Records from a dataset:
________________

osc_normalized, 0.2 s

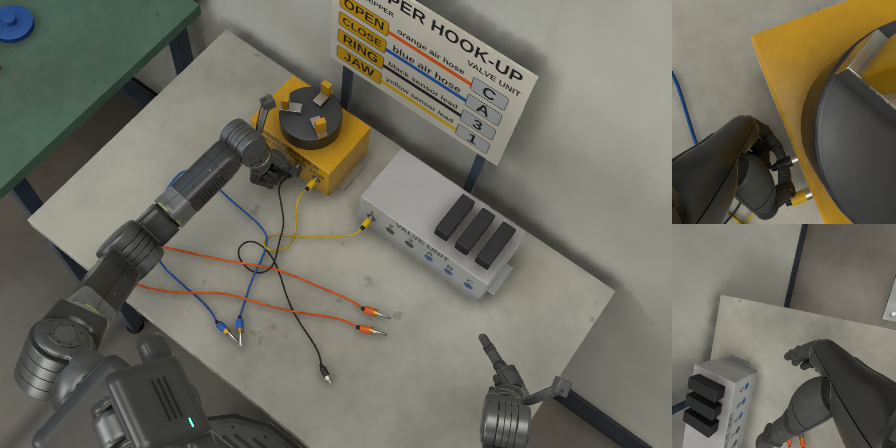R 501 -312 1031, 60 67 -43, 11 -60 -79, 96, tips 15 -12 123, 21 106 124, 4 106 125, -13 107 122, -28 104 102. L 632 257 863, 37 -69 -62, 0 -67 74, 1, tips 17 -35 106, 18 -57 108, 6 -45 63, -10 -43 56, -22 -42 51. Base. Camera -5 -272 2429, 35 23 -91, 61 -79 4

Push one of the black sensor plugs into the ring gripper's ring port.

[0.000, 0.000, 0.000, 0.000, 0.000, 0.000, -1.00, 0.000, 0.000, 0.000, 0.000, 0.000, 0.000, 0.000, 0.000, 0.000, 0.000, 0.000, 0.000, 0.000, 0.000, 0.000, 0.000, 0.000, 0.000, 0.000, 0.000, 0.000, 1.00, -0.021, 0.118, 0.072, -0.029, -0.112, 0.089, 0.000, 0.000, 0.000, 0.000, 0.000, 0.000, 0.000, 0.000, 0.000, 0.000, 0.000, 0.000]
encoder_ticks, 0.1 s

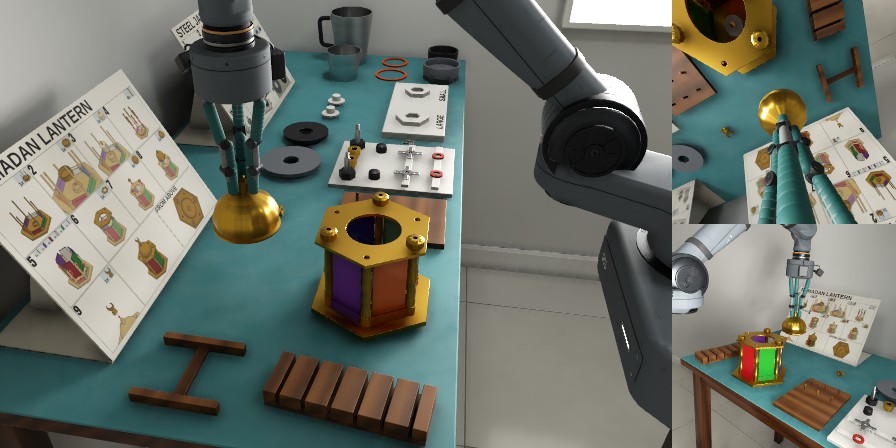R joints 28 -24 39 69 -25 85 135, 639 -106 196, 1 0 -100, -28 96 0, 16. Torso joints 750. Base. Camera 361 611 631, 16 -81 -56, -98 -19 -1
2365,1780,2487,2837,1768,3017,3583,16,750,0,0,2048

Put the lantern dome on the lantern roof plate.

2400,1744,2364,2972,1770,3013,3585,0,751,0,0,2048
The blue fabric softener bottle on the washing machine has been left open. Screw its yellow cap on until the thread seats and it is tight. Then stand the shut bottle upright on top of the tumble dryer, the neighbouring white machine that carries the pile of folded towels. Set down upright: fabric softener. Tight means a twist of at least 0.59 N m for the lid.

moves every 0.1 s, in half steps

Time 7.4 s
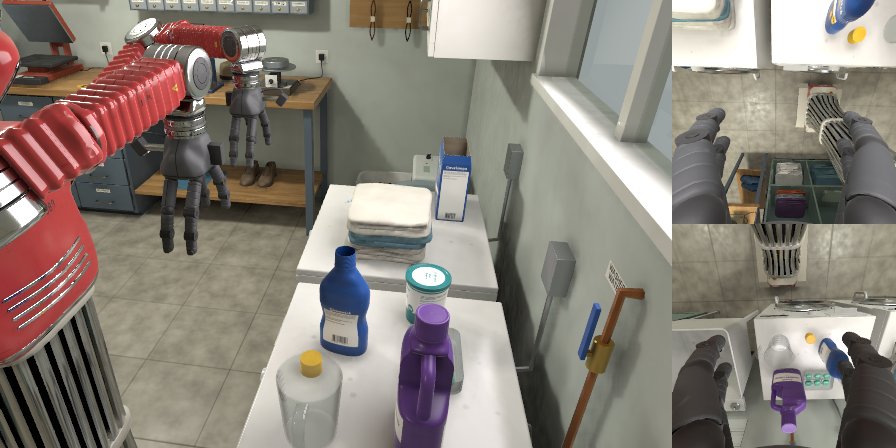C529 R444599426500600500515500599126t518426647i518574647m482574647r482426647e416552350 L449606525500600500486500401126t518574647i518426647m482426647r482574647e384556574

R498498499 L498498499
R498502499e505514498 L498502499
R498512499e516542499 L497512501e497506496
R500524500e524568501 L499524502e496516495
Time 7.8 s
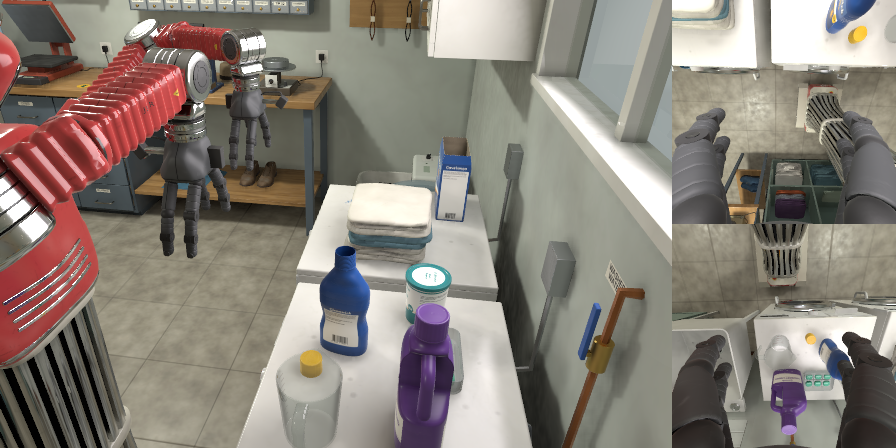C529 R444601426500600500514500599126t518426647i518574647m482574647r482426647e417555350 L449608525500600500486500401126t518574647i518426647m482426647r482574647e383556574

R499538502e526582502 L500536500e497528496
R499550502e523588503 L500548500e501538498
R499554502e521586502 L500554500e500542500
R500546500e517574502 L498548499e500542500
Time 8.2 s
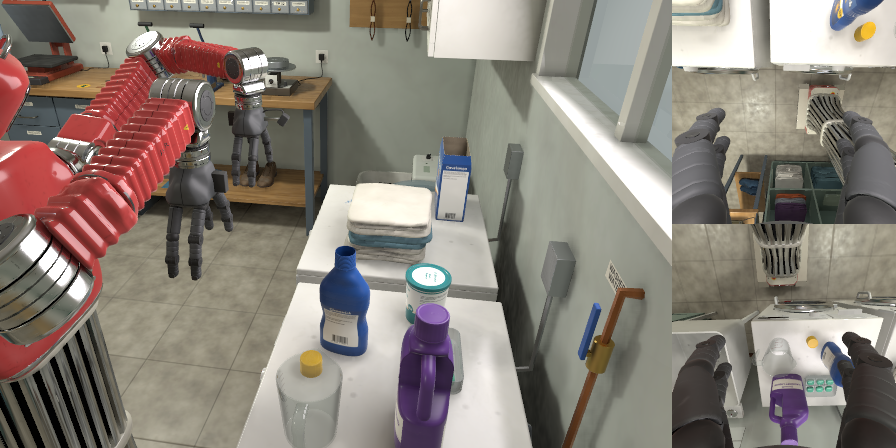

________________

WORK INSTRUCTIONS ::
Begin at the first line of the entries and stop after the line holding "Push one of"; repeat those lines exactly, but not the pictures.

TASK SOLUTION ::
osc_normalized, 0.2 s

R 501 -312 1031, 60 67 -43, 11 -60 -79, 96, tips 15 -12 123, 21 106 124, 4 106 125, -13 107 122, -28 104 102. L 632 257 863, 37 -69 -62, 0 -67 74, 1, tips 17 -35 106, 18 -57 108, 6 -45 63, -10 -43 56, -22 -42 51. Base. Camera -5 -272 2429, 35 23 -91, 61 -79 4

Push one of the black sensor plugs into the ring gripper's ring port.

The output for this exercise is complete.